Rithy Panh, à peine adolescent au début du Kampuchea démocratique, est sorti du cauchemar en 1979 en ayant perdu ses êtres les plus chers, toute sa famille, dont la plus grande partie est morte littéralement de faim. Il réalisa trois films avant celui-ci Duch, le maître des forges de l’enfer : Les gens des rizières, Bophana, S21. Il a entrepris l’écriture de L’Élimination avec le romancier Christophe Bataille, un peu à la manière dont Antelme écrivit L’Espèce humaine, Wiesel, La Nuit, Primo Levi Si c’est un homme, à cette différence qu’aucun de ces trois chefs-d’œuvre n’est construit autour d’entretiens avec un bourreau, l’un des grands meurtriers du siècle dernier, même s’il dit n’avoir pas de sang sur les mains. Himmler et Eichmann non plus. Staline, Mao, Pol Pot, non plus.

Le génocide khmer fit en moins de quatre ans 1,7 millions de morts, soit un tiers de la population nationale au début du massacre.

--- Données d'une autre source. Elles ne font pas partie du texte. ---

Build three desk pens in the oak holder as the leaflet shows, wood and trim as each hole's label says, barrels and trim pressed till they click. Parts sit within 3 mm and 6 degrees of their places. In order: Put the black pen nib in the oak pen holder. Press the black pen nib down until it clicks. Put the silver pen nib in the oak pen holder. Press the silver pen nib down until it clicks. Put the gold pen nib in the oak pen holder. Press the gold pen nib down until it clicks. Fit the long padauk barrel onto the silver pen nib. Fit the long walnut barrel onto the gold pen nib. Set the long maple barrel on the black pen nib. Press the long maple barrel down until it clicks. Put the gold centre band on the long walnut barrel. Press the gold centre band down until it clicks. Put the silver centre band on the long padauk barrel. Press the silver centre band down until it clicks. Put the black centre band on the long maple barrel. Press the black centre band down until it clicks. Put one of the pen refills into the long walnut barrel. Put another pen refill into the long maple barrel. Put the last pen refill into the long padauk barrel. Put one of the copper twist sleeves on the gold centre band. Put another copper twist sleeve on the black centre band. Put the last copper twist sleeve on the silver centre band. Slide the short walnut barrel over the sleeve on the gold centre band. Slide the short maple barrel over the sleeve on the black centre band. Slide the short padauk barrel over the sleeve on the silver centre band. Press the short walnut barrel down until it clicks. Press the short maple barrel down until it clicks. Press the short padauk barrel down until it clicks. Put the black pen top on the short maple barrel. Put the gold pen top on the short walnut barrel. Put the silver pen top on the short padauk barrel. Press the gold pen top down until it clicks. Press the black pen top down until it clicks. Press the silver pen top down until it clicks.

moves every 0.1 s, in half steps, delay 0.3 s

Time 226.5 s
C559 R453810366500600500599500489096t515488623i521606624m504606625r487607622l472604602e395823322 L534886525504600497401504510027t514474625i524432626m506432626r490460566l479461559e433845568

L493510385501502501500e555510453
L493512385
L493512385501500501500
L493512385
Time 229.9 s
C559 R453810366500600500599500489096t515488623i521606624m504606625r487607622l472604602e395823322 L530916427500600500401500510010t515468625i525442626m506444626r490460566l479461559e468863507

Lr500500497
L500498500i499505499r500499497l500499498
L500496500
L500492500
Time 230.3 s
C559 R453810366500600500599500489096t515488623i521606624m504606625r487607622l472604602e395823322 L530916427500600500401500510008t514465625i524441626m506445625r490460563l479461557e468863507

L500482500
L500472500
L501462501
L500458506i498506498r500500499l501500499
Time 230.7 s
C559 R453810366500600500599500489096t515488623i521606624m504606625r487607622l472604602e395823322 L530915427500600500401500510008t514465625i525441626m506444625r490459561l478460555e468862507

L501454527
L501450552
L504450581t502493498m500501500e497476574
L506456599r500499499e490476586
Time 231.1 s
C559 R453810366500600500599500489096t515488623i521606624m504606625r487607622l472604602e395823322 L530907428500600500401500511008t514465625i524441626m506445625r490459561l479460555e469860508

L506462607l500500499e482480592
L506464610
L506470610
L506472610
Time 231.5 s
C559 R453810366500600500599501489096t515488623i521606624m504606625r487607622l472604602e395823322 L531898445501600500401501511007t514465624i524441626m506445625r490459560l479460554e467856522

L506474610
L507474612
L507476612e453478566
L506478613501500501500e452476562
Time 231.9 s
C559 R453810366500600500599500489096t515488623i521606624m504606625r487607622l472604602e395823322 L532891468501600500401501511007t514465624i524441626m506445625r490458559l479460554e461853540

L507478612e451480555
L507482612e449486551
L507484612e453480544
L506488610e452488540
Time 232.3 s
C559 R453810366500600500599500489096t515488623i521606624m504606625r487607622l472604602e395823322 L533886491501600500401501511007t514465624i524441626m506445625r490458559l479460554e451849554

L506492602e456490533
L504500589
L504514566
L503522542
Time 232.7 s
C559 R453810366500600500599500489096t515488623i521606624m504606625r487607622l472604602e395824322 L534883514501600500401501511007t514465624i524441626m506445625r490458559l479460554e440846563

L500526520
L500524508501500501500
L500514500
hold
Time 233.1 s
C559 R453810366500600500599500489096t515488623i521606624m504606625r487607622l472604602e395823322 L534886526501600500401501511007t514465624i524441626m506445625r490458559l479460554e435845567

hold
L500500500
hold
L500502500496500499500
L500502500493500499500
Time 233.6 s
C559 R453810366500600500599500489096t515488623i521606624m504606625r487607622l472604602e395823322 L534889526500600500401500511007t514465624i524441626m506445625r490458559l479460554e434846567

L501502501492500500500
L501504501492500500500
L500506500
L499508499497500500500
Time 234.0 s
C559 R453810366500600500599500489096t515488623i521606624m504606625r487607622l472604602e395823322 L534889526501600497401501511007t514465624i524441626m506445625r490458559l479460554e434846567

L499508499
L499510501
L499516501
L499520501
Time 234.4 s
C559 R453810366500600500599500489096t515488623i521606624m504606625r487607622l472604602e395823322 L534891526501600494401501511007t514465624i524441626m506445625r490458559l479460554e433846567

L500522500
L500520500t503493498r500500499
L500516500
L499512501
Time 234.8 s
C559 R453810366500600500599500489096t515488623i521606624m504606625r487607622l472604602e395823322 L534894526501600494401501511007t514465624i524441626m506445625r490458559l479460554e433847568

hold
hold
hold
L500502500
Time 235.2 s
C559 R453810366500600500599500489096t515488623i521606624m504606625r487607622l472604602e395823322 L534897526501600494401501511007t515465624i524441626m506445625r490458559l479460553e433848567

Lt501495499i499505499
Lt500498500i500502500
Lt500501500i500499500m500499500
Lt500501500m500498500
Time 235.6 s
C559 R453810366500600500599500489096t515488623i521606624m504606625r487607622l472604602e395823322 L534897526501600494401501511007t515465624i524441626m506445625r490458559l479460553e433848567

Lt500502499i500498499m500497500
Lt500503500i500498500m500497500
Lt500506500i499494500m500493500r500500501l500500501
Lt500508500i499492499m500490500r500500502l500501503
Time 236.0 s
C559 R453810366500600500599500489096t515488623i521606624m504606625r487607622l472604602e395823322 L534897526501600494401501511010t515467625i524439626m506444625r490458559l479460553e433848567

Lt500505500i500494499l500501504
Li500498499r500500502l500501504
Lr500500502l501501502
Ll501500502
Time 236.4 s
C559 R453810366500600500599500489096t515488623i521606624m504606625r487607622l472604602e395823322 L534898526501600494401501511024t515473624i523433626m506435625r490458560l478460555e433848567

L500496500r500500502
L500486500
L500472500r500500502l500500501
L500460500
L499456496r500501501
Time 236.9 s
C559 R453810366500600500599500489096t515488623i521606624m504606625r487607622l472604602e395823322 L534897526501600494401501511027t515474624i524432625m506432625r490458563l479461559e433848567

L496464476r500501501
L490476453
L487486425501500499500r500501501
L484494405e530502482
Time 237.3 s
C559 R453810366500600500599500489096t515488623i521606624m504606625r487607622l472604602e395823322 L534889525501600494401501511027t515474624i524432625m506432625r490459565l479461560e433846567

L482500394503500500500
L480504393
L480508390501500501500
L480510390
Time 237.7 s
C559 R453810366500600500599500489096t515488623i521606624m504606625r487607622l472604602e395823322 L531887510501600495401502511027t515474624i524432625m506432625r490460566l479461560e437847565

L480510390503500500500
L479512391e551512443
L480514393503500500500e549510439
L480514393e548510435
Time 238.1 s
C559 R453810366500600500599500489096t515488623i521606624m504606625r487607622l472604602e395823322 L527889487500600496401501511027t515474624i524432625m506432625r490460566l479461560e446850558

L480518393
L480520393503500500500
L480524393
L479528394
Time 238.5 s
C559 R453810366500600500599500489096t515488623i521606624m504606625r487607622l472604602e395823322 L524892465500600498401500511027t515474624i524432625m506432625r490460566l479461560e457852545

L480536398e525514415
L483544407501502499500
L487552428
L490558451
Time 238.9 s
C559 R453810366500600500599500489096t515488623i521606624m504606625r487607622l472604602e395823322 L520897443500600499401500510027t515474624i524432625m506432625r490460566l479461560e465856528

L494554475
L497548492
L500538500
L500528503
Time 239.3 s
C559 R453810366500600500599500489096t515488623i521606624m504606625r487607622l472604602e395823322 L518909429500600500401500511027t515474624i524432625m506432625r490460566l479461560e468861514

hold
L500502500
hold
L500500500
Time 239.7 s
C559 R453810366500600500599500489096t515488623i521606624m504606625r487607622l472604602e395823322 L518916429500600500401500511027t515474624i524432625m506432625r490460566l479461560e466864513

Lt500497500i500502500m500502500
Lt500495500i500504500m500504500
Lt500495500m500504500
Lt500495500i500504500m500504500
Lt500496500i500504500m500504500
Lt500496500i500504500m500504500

Nous sommes à l’heure de la publication des derniers entretiens avec ces criminels sans nom. J’en veux pour preuve la sortie d’un témoignage aussi stupéfiant sous le titre : Entretiens avec le bourreau de Kazimierz Moczarski, résistant de l’Armée de l’Intérieur (A.K.) qui partagea après sa propre arrestation par les Soviétiques, la cellule du général SS Jürgen Stroop, le liquidateur du ghetto de Varsovie, 225 jours durant. Sarcasme ou sadisme de la part de la police politique communiste ? Malgré sa condamnation à mort et les séances de torture auxquelles il est soumis, Morzarski obtient de la part du criminel nazi des révélations sur lui-même autant que sur sa responsabilité dans l’extermination des Juifs de Varsovie.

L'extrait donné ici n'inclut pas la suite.